Source code for bokeh.util.sampledata

#-----------------------------------------------------------------------------
# Copyright (c) 2012 - 2023, Anaconda, Inc., and Bokeh Contributors.
# All rights reserved.
#
# The full license is in the file LICENSE.txt, distributed with this software.
#-----------------------------------------------------------------------------
''' Helper functions for downloading and accessing sample data.

'''

#-----------------------------------------------------------------------------
# Boilerplate
#-----------------------------------------------------------------------------
from __future__ import annotations # isort:skip

# NOTE: skip logging imports so that this module may be run as a script

#-----------------------------------------------------------------------------
# Imports
#-----------------------------------------------------------------------------

# Standard library imports
import hashlib
import json
from os.path import splitext
from pathlib import Path
from sys import stdout
from typing import TYPE_CHECKING, Any, TextIO
from urllib.parse import urljoin
from urllib.request import urlopen

# NOTE: since downloading sampledata is not a common occurrence, non-stdlib
# imports are generally deferrered in this module

if TYPE_CHECKING:
    import pandas as pd

#-----------------------------------------------------------------------------
# Globals and constants
#-----------------------------------------------------------------------------

__all__ = (
    'download',
)

#-----------------------------------------------------------------------------
# General API
#-----------------------------------------------------------------------------

[docs]def download(progress: bool = True) -> None:
    ''' Download larger data sets for various Bokeh examples.

    '''
    data_dir = external_data_dir(create=True)
    print(f"Using data directory: {data_dir}")

    # HTTP requests are cheaper for us, and there is nothing private to protect
    s3 = 'http://sampledata.bokeh.org'

    for file_name, md5 in metadata().items():
        real_path = data_dir / real_name(file_name)

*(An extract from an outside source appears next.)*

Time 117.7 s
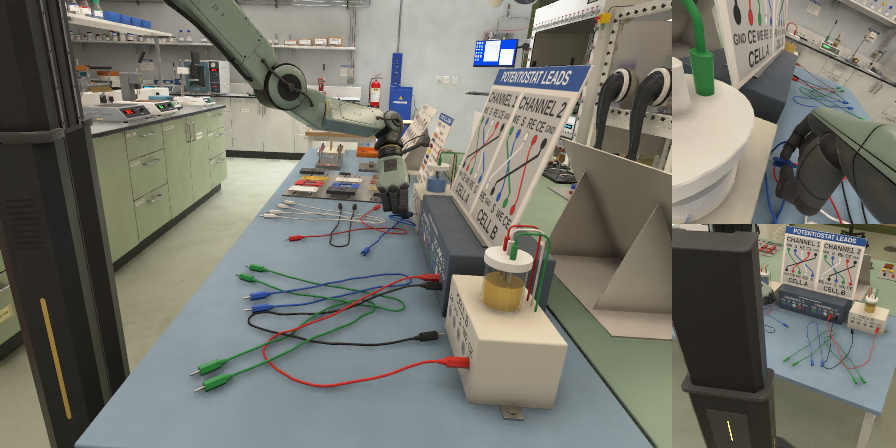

        if real_path.exists():
            with open(real_path, "rb") as file:
                data = file.read()
            local_md5 = hashlib.md5(data).hexdigest()
            if local_md5 == md5:
                print(f"Skipping {file_name!r} (checksum match)")
                continue

        print(f"Fetching {file_name!r}")
        _download_file(s3, file_name, data_dir, progress=progress)

#-----------------------------------------------------------------------------
# Dev API
#-----------------------------------------------------------------------------

def real_name(name: str) -> str:
    real_name, ext = splitext(name)
    if ext == ".zip":
        if not splitext(real_name)[1]:
            return f"{real_name}.csv"
        else:
            return real_name
    else:
        return name

def metadata() -> dict[str, str]:
    with (Path(__file__).parent / "sampledata.json").open("rb") as f:
        return dict(json.load(f))

def external_csv(module: str, name: str, **kw: Any) -> pd.DataFrame:
    import pandas as pd
    return pd.read_csv(external_path(name), **kw)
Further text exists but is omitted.